Line Empire Codeforces

We are given $N$ cities on an integer number line at positions $0<x_1<x_2<...<x_N$, where our capital is initially at position 0. Initially only the capital is conquered. We can make the following moves:

1. Move the capital at $x_i$ to any conquered city at $x_j$ for a price of $a\cdot |x_i-x_j|$,
2. Conquer an unconquered city at position $x_j$ where our capital is at $x_i$ for a price of $b\cdot |x_i-x_j|$ so long as all cities on path between capital and unconquered city are conquered already.

We are looking for the minimum price to conquer all cities. First let's make some observations:

• We are forced to conquer the cities in the order $x_1, x_2, ..., x_N$ because of the condition that all cities on the path from the capital to the unconquered city must be already conquered.
• The first move must be to conquer $x_1$.
• We never want to move the capital left.

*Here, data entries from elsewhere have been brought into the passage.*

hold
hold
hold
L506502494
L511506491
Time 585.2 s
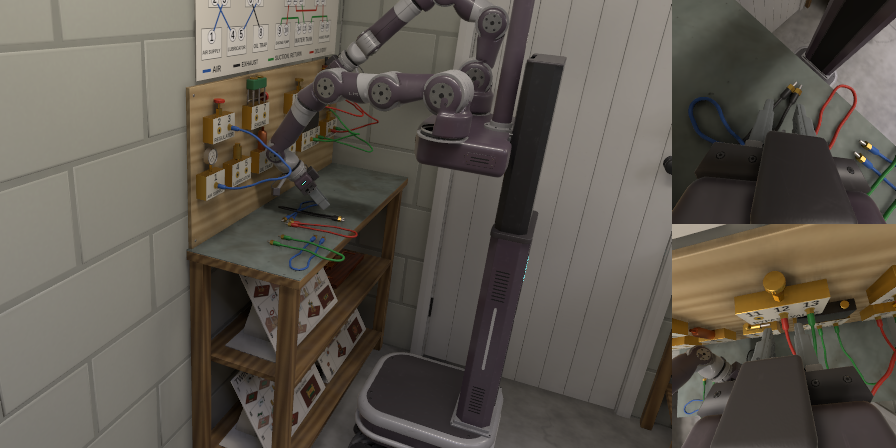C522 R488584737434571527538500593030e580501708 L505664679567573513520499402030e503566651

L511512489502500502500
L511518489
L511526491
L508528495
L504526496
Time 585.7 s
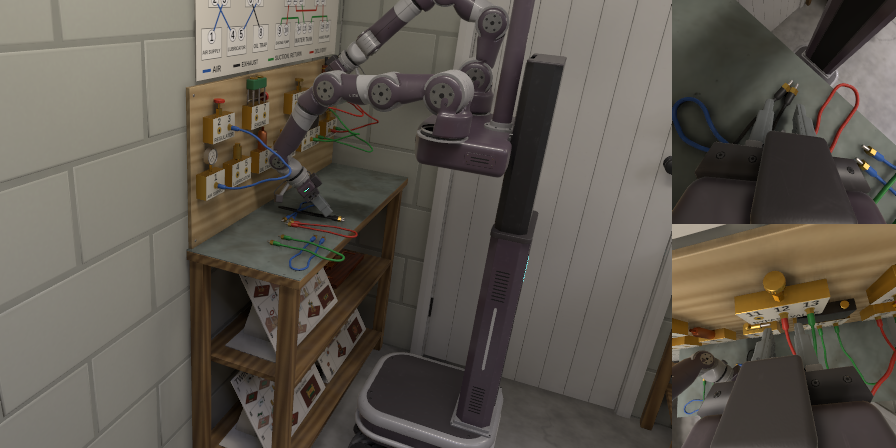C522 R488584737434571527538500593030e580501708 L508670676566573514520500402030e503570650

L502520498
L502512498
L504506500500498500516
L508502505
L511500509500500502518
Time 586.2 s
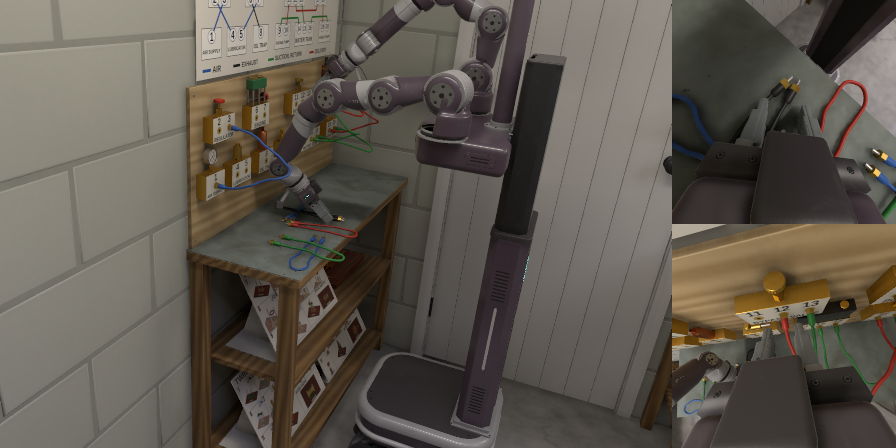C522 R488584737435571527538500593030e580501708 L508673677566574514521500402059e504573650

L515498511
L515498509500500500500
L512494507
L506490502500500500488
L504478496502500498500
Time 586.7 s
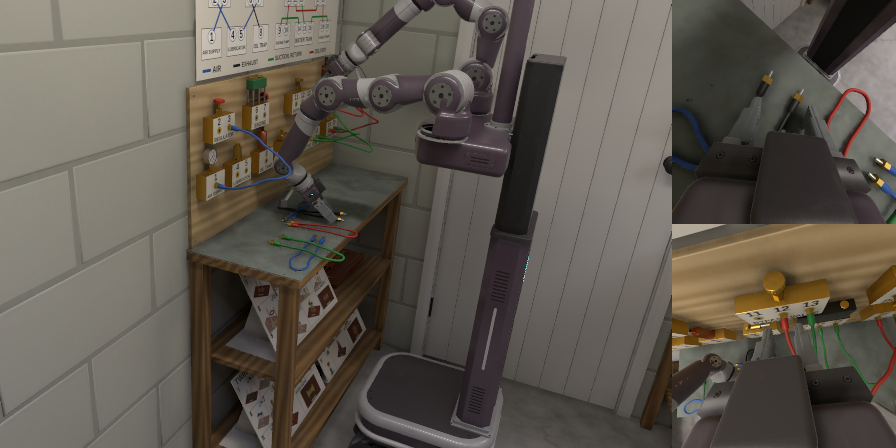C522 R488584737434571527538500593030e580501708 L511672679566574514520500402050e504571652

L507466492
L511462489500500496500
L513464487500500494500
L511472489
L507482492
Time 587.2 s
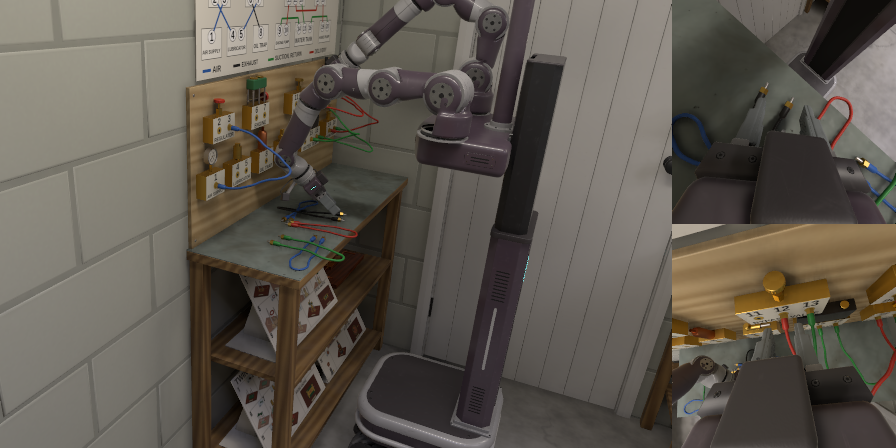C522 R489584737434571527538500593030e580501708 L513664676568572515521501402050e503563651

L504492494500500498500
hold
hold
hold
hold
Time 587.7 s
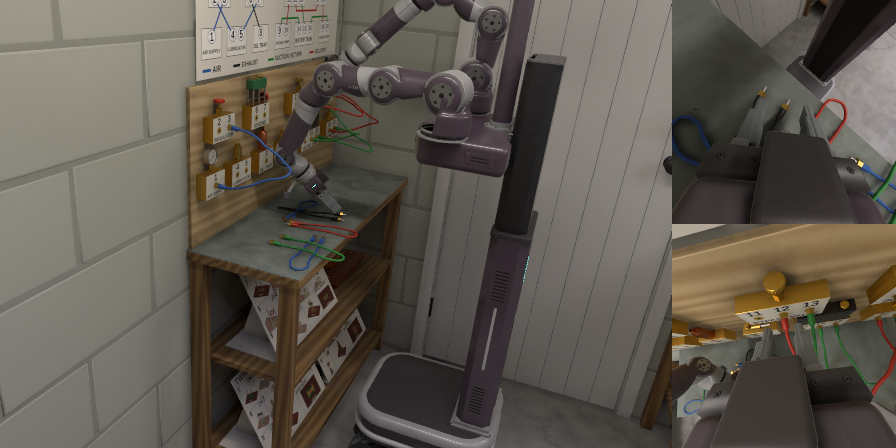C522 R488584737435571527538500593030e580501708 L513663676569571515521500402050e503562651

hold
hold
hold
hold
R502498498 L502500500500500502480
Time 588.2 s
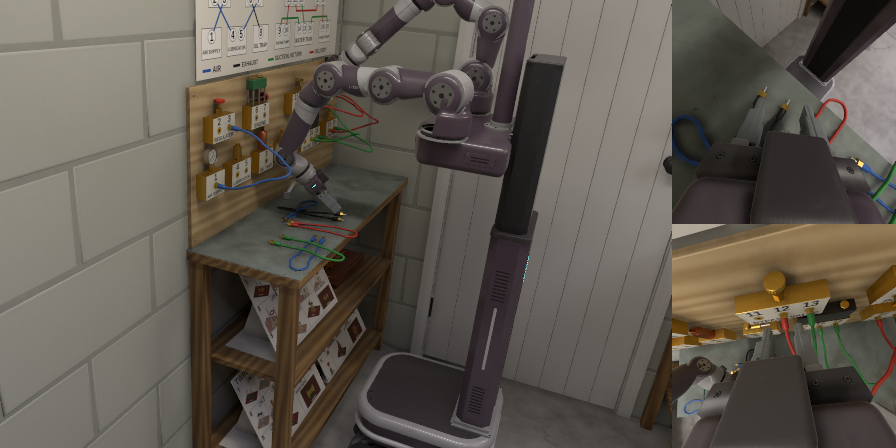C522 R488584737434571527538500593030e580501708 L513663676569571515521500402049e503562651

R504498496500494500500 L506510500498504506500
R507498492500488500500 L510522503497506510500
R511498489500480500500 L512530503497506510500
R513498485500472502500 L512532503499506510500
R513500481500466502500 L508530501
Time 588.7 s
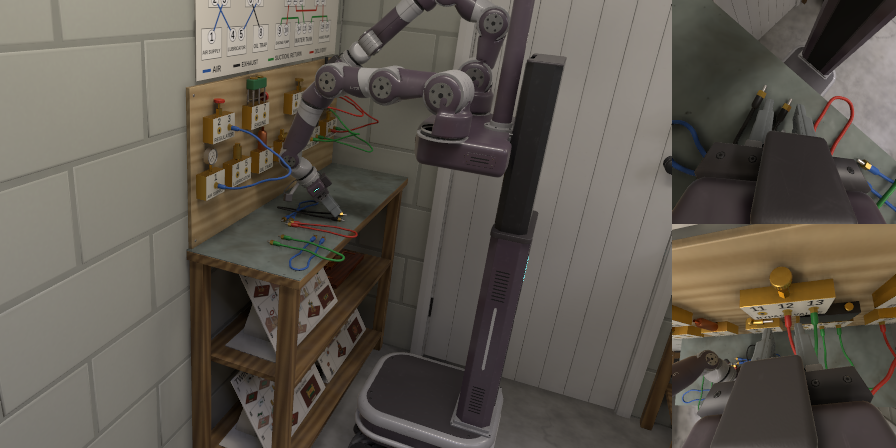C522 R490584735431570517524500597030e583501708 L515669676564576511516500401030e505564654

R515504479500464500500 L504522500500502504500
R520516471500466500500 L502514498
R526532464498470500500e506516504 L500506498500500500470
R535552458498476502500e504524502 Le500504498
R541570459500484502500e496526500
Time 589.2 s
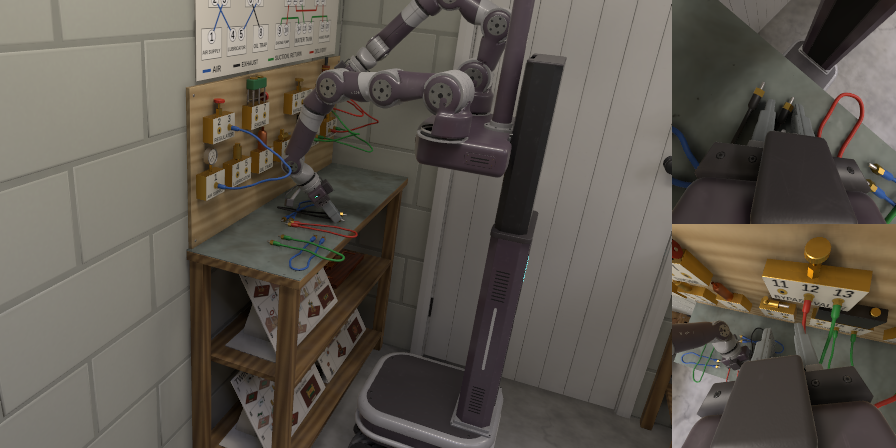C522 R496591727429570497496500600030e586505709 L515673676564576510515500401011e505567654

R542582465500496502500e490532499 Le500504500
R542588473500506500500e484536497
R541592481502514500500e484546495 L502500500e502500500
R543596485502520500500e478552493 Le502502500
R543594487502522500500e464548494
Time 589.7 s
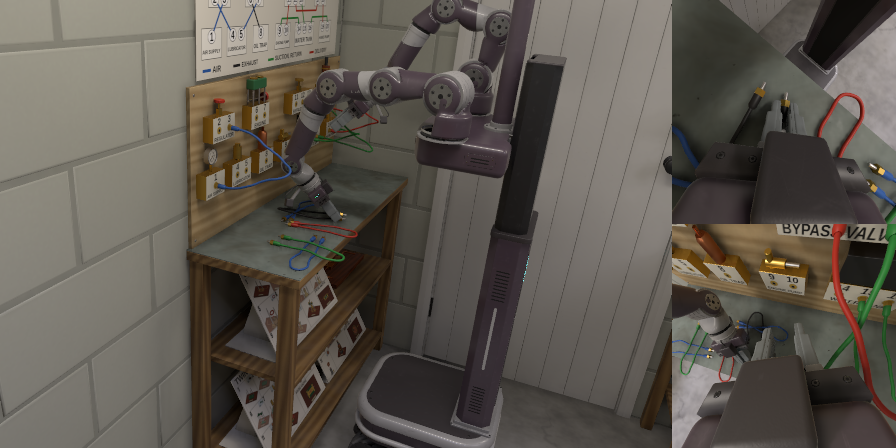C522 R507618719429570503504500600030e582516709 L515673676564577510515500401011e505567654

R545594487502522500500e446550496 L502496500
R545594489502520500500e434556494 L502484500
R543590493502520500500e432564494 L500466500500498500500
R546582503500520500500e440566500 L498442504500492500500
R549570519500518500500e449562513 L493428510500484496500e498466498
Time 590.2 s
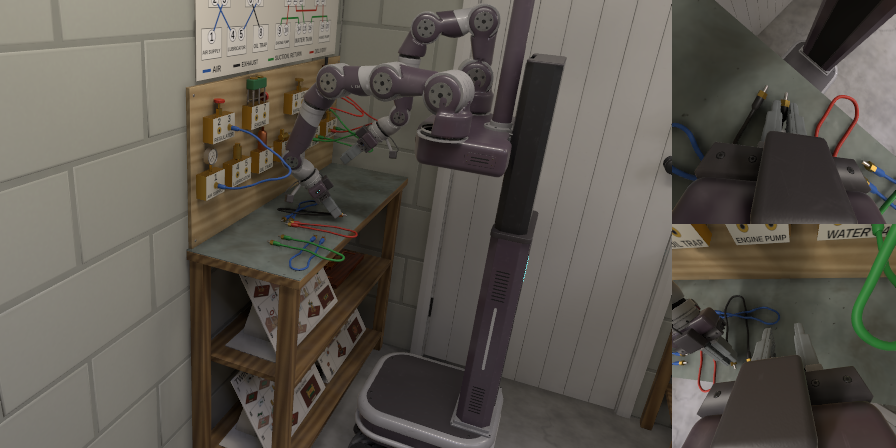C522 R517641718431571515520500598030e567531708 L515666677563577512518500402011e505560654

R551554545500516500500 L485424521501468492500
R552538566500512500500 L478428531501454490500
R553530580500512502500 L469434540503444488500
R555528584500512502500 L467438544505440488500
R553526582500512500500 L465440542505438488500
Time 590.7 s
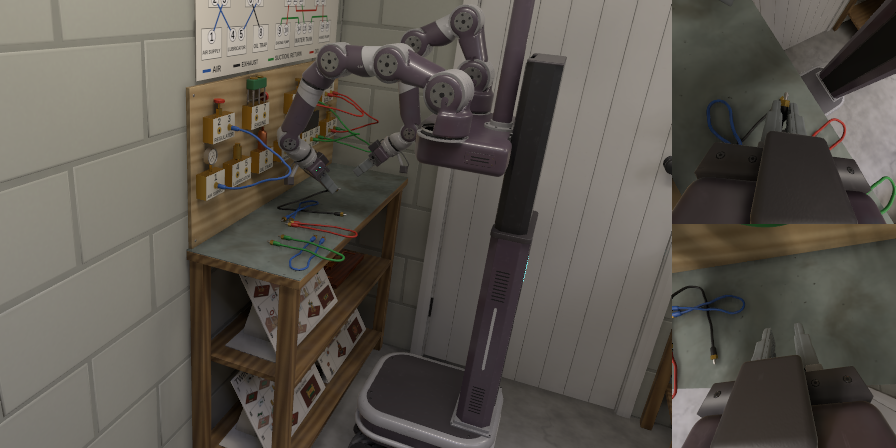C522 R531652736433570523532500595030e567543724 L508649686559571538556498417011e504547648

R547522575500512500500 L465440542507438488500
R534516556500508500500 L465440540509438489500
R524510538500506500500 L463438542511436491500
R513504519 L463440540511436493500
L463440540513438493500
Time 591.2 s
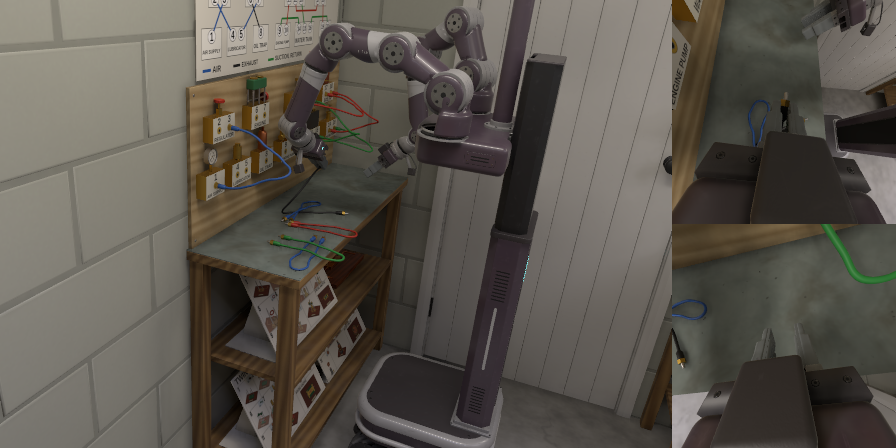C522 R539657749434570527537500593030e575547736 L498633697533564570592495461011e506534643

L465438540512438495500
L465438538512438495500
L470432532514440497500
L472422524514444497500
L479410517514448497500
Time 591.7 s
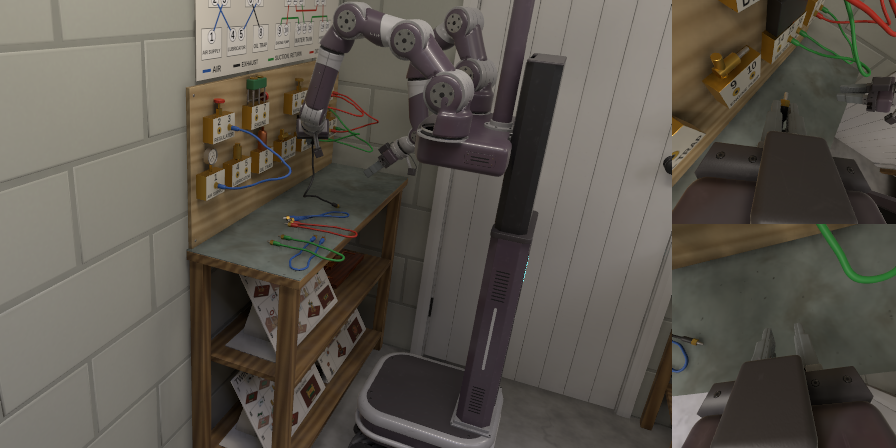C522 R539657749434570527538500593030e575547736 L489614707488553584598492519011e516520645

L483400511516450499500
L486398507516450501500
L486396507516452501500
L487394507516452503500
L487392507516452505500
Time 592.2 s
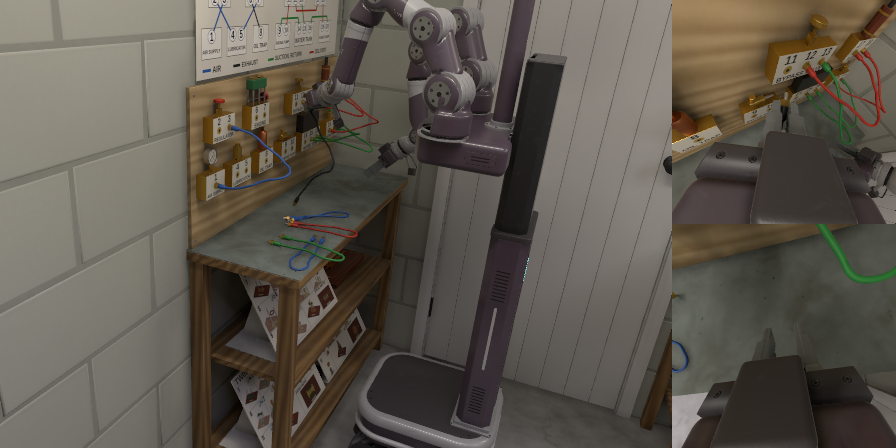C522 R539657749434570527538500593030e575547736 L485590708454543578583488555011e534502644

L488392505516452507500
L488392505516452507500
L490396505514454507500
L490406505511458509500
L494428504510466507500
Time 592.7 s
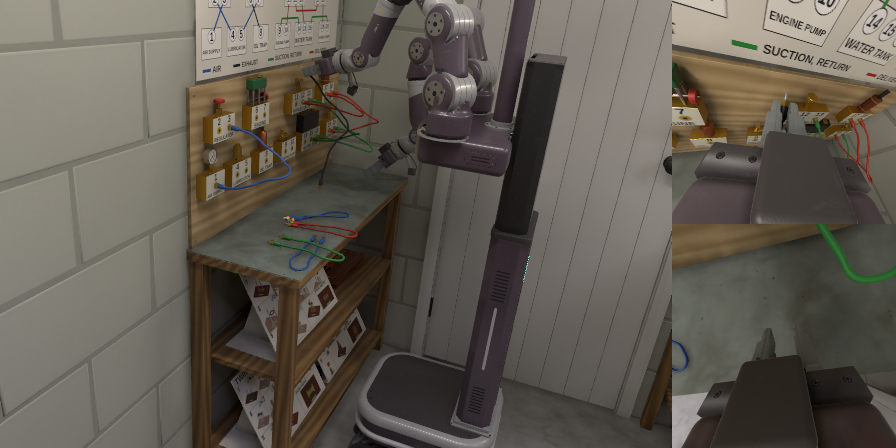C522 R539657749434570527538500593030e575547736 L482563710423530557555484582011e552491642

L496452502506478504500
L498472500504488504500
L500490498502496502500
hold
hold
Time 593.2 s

Let's play with a scenario.

0 -- X1 -- X2 -- X3 -- X4

Suppose the sequence of moves which minimises the price payed ends with the capital at $X3$. Then, we must pay price $a\cdot X3$ for capital movement. Since the price function is linear, the moments  when we move the capital do not affect the cost payed for capital movement, i.e. if we move the capital from $0$ to $X1$, then to $X3$, this costs the same as moving the capital straight to $X3$ from $0$.

However, since having the capital closer to the right reduces the cost payed for conquering, we always want to move the capital right as soon as we can. Pictorially this is because if we do the conquering first we pay prices as follows

0 -- X1 -- X2 -- X3 -- X4

-------->

-------------->

--------------------->

----------------------------->

********************

Here --> is the conquering cost between the neighboring cities and *** is the capital moving cost. However, if we move the capital as soon as we can, then we have

0 -- X1 -- X2 -- X3 -- X4

------->

******

            ----->

            ******

                     ------>

                     *******

                                ------>

So, as already established the capital moving cost is the same, however, the conquering cost is much less, since we do not repeat the costs as in the first picture. In general, if the capital ends up at $X_i$, the total price payed is therefore 

$$X_i\cdot (a+b) + b\cdot\sum_{j=i+1}^{N}{X_j-X_i}=X_i\cdot (a+b)+b\cdot(S_{N}-S_{i}-(n-i)\cdot X_i)$$

We can precompute prefix sums $S_{i}$ on $X$ in $O(N)$ so that this value is computable in $O(1)$ for any $i$.

We are missing a detail: how do we know where the capital ends up at the end of a sequence of moves which minimises the price? Well we can just try every possible $0\leq i\leq N$ and keep whichever achieves the minimum price.